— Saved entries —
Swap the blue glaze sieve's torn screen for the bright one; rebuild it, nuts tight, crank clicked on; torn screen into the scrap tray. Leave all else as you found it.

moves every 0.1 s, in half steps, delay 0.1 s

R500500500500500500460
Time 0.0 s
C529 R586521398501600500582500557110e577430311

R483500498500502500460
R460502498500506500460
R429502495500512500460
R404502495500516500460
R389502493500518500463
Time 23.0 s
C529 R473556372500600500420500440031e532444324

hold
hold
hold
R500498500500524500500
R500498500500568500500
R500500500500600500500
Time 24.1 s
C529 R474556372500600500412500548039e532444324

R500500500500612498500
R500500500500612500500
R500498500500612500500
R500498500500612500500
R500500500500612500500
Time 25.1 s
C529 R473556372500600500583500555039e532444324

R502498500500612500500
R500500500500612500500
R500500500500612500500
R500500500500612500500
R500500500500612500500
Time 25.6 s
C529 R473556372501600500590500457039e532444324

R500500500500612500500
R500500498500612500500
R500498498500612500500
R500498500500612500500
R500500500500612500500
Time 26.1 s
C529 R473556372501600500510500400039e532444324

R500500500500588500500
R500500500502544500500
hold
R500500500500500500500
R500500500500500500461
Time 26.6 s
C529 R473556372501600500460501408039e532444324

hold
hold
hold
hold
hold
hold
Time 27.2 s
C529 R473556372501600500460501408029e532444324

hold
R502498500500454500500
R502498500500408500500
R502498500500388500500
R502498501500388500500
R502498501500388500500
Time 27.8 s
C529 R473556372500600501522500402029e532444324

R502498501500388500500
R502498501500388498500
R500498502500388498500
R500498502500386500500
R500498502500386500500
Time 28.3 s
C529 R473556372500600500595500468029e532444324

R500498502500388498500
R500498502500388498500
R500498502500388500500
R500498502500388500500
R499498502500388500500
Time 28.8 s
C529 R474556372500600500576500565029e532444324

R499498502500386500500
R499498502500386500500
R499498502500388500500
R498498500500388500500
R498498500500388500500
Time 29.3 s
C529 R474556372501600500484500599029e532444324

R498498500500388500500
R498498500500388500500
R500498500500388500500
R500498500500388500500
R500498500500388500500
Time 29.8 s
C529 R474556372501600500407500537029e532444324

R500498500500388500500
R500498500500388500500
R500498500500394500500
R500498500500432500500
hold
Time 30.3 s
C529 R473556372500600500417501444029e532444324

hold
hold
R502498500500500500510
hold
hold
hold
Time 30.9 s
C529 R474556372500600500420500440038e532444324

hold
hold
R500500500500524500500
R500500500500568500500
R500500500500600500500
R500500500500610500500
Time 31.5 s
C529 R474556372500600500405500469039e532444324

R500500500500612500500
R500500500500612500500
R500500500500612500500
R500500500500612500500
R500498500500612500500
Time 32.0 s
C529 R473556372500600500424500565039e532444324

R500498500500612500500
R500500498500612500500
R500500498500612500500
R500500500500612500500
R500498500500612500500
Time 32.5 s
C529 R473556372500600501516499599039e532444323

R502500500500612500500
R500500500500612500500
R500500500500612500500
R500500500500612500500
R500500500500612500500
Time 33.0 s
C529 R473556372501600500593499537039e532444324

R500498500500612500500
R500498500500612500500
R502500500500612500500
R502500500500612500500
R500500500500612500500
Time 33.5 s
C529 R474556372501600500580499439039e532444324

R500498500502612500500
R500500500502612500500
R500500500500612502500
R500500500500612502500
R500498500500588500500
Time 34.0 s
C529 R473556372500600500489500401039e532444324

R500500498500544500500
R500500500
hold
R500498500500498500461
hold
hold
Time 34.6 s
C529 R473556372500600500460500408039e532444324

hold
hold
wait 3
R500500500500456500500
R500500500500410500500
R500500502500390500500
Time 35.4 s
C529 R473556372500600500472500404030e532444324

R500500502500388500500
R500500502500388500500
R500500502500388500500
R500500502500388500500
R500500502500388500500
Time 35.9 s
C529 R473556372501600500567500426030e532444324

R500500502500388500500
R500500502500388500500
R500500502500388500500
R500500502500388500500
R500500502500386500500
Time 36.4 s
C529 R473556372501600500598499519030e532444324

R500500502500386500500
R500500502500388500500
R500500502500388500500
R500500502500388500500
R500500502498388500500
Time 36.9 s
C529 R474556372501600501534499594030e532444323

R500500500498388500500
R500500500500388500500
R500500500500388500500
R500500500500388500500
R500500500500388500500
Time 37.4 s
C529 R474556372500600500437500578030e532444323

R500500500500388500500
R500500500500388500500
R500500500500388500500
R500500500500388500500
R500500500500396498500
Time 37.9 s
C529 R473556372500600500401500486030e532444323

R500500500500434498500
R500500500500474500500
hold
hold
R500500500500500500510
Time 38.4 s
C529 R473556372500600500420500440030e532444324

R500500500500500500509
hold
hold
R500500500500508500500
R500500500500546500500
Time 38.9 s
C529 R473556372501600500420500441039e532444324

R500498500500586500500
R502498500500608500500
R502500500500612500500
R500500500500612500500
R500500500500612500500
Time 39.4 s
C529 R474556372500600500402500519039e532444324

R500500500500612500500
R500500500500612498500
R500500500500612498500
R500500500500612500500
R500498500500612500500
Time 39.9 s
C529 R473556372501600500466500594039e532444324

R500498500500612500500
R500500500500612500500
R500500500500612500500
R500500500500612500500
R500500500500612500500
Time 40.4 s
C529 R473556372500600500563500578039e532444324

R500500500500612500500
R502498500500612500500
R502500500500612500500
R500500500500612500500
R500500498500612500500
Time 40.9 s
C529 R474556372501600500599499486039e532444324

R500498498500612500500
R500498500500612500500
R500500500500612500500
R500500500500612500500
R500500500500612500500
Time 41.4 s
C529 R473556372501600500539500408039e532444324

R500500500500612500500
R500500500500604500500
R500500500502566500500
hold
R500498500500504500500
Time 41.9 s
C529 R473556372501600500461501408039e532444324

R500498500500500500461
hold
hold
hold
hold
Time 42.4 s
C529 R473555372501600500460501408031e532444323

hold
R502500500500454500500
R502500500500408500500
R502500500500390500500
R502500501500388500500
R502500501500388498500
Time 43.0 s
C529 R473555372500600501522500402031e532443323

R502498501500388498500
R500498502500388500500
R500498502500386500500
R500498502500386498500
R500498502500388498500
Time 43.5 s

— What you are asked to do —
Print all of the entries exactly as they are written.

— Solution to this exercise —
Swap the blue glaze sieve's torn screen for the bright one; rebuild it, nuts tight, crank clicked on; torn screen into the scrap tray. Leave all else as you found it.

moves every 0.1 s, in half steps, delay 0.1 s

R500500500500500500460
Time 0.0 s
C529 R586521398501600500582500557110e577430311

R483500498500502500460
R460502498500506500460
R429502495500512500460
R404502495500516500460
R389502493500518500463
Time 23.0 s
C529 R473556372500600500420500440031e532444324

hold
hold
hold
R500498500500524500500
R500498500500568500500
R500500500500600500500
Time 24.1 s
C529 R474556372500600500412500548039e532444324

R500500500500612498500
R500500500500612500500
R500498500500612500500
R500498500500612500500
R500500500500612500500
Time 25.1 s
C529 R473556372500600500583500555039e532444324

R502498500500612500500
R500500500500612500500
R500500500500612500500
R500500500500612500500
R500500500500612500500
Time 25.6 s
C529 R473556372501600500590500457039e532444324

R500500500500612500500
R500500498500612500500
R500498498500612500500
R500498500500612500500
R500500500500612500500
Time 26.1 s
C529 R473556372501600500510500400039e532444324

R500500500500588500500
R500500500502544500500
hold
R500500500500500500500
R500500500500500500461
Time 26.6 s
C529 R473556372501600500460501408039e532444324

hold
hold
hold
hold
hold
hold
Time 27.2 s
C529 R473556372501600500460501408029e532444324

hold
R502498500500454500500
R502498500500408500500
R502498500500388500500
R502498501500388500500
R502498501500388500500
Time 27.8 s
C529 R473556372500600501522500402029e532444324

R502498501500388500500
R502498501500388498500
R500498502500388498500
R500498502500386500500
R500498502500386500500
Time 28.3 s
C529 R473556372500600500595500468029e532444324

R500498502500388498500
R500498502500388498500
R500498502500388500500
R500498502500388500500
R499498502500388500500
Time 28.8 s
C529 R474556372500600500576500565029e532444324

R499498502500386500500
R499498502500386500500
R499498502500388500500
R498498500500388500500
R498498500500388500500
Time 29.3 s
C529 R474556372501600500484500599029e532444324

R498498500500388500500
R498498500500388500500
R500498500500388500500
R500498500500388500500
R500498500500388500500
Time 29.8 s
C529 R474556372501600500407500537029e532444324

R500498500500388500500
R500498500500388500500
R500498500500394500500
R500498500500432500500
hold
Time 30.3 s
C529 R473556372500600500417501444029e532444324

hold
hold
R502498500500500500510
hold
hold
hold
Time 30.9 s
C529 R474556372500600500420500440038e532444324

hold
hold
R500500500500524500500
R500500500500568500500
R500500500500600500500
R500500500500610500500
Time 31.5 s
C529 R474556372500600500405500469039e532444324

R500500500500612500500
R500500500500612500500
R500500500500612500500
R500500500500612500500
R500498500500612500500
Time 32.0 s
C529 R473556372500600500424500565039e532444324

R500498500500612500500
R500500498500612500500
R500500498500612500500
R500500500500612500500
R500498500500612500500
Time 32.5 s
C529 R473556372500600501516499599039e532444323

R502500500500612500500
R500500500500612500500
R500500500500612500500
R500500500500612500500
R500500500500612500500
Time 33.0 s
C529 R473556372501600500593499537039e532444324

R500498500500612500500
R500498500500612500500
R502500500500612500500
R502500500500612500500
R500500500500612500500
Time 33.5 s
C529 R474556372501600500580499439039e532444324

R500498500502612500500
R500500500502612500500
R500500500500612502500
R500500500500612502500
R500498500500588500500
Time 34.0 s
C529 R473556372500600500489500401039e532444324

R500500498500544500500
R500500500
hold
R500498500500498500461
hold
hold
Time 34.6 s
C529 R473556372500600500460500408039e532444324

hold
hold
wait 3
R500500500500456500500
R500500500500410500500
R500500502500390500500
Time 35.4 s
C529 R473556372500600500472500404030e532444324

R500500502500388500500
R500500502500388500500
R500500502500388500500
R500500502500388500500
R500500502500388500500
Time 35.9 s
C529 R473556372501600500567500426030e532444324

R500500502500388500500
R500500502500388500500
R500500502500388500500
R500500502500388500500
R500500502500386500500
Time 36.4 s
C529 R473556372501600500598499519030e532444324

R500500502500386500500
R500500502500388500500
R500500502500388500500
R500500502500388500500
R500500502498388500500
Time 36.9 s
C529 R474556372501600501534499594030e532444323

R500500500498388500500
R500500500500388500500
R500500500500388500500
R500500500500388500500
R500500500500388500500
Time 37.4 s
C529 R474556372500600500437500578030e532444323

R500500500500388500500
R500500500500388500500
R500500500500388500500
R500500500500388500500
R500500500500396498500
Time 37.9 s
C529 R473556372500600500401500486030e532444323

R500500500500434498500
R500500500500474500500
hold
hold
R500500500500500500510
Time 38.4 s
C529 R473556372500600500420500440030e532444324

R500500500500500500509
hold
hold
R500500500500508500500
R500500500500546500500
Time 38.9 s
C529 R473556372501600500420500441039e532444324

R500498500500586500500
R502498500500608500500
R502500500500612500500
R500500500500612500500
R500500500500612500500
Time 39.4 s
C529 R474556372500600500402500519039e532444324

R500500500500612500500
R500500500500612498500
R500500500500612498500
R500500500500612500500
R500498500500612500500
Time 39.9 s
C529 R473556372501600500466500594039e532444324

R500498500500612500500
R500500500500612500500
R500500500500612500500
R500500500500612500500
R500500500500612500500
Time 40.4 s
C529 R473556372500600500563500578039e532444324

R500500500500612500500
R502498500500612500500
R502500500500612500500
R500500500500612500500
R500500498500612500500
Time 40.9 s
C529 R474556372501600500599499486039e532444324

R500498498500612500500
R500498500500612500500
R500500500500612500500
R500500500500612500500
R500500500500612500500
Time 41.4 s
C529 R473556372501600500539500408039e532444324

R500500500500612500500
R500500500500604500500
R500500500502566500500
hold
R500498500500504500500
Time 41.9 s
C529 R473556372501600500461501408039e532444324

R500498500500500500461
hold
hold
hold
hold
Time 42.4 s
C529 R473555372501600500460501408031e532444323

hold
R502500500500454500500
R502500500500408500500
R502500500500390500500
R502500501500388500500
R502500501500388498500
Time 43.0 s
C529 R473555372500600501522500402031e532443323

R502498501500388498500
R500498502500388500500
R500498502500386500500
R500498502500386498500
R500498502500388498500
Time 43.5 s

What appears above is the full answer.